The challenge isn’t about how to get jobs back, but how to prepare jobs for the future.

— Patrick Chovanec, chief strategist for Silvercrest Asset Management

On Tuesday, Trump picked Robert Lighthizer to be his U.S. trade representative. The lawyer and former trade official during the Reagan presidency has spent years arguing for tariffs on foreign goods. He joins a host of aides and appointees to the incoming administration, such as UC Irvine economist Peter Navarro, who favor a decidedly confrontational approach to Beijing.

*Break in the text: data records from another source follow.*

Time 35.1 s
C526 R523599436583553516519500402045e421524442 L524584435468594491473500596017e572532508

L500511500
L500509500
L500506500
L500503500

California “gets an advantage by simply facilitating the flow of illegally subsidized goods into the country,” Navarro, who was tapped to head the newly created National Trade Council and wrote a book called “Death By China,” told The Times last year. “We are unique in that we are the gateway for the disease, and people make money off of that.”

It remains unclear how much blame to assign China for the loss of American factory jobs, which peaked at 19 million in 1979 before falling to about 12 million today. A study by Ball State University’s Center for Business and Economic Research in 2015 found that 88% of lost manufacturing jobs were due to efficiencies such as automation and robots.

It’s also debatable what, exactly, a trade deficit says about a nation’s economy. Some economists note that the U.S. economy thrives when it runs a trade imbalance.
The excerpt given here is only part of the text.